Three days on the Copeland Islands was a change of pace from the trekking we’d been doing. It was really nice to take justified zero days without a trip to the hospital involved.
One of the biggest challenges in this trip has been the mindset change— for the most part, all of our previous trips have been guided tours, which are by nature a curated experience even for the guide. The goal of a guided tour is to have a good time, and leaving guests with a vacation-like experience. Even in guiding youth groups on longer trips, the goal is still a character-building experience, and the goals of the experience and the experience itself are both supported by and curated by an external organization (ie, your employer).
Me, looking confused in a kayak.
This kind of trip, or any expedition, isn’t like that. The goal is to get up and whenever possible paddle, even when it sucks. Because we planned and executed the trip ourselves, there has been no one to tell us what kind of experience it should be, and I don’t think we were all on the same page about the difference between a summer kayak trip and an expedition.
Honestly, I don’t think I really fully grasped the difference between a summer kayak trip and an expedition until we were grinding our miles into a month ago Powell River and my hands were bleeding.
Obviously, a two week medical delay really changed the nature of the trip. It was no longer safe for us to continue through to Alaska and grind our miles in a place without access to emergency medical care. Instead, the trip became more like a summer kayaking trip and less like an expedition— we were now out to see and enjoy a beautiful place; to camp on islets and enjoy the sunset.
The change of pace is cognitively dissonant: right around when I fully realized this trip is going to be more suck than fun and made my peace with it, the goal of the trip changed from grind through to Alaska to enjoy the place you are while you can.

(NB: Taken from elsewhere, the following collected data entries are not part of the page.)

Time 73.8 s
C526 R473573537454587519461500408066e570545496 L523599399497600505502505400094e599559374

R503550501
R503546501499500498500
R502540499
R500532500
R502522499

I would like the opportunity to try and grind through to Alaska again in the future, and apply a lot of the hard lessons we’ve learned along the way so far, but I think the single hardest lesson I learned has to do with simply being where you are.
I’ve spent a lot of days of my life wishing I were somewhere else. Living in Armenia I constantly wished I was back in America, and after being sent back to the States with just days notice, I desperately wished I was back in Armenia. Throughout this past winter I wished so badly I was here, where I am now, kayaking and enjoying the summer. Now I’ve spent a lot of this trip wishing for home, dry clothes, to be in a place or situation that felt easier.
Now though, we’re at the point where we can see the end of our adventure, and from the perspective of looking back at all we’ve seen and experienced, I’ve been so lucky to have the chance to be here.
It’s really hard to be fully present where you are without wishing for another place. I’m not perfect at it, but the longer we spend out here, the better I get.
I appreciate you bringing us along on this journey - the ups and the downs. That sunset shot . . . wow.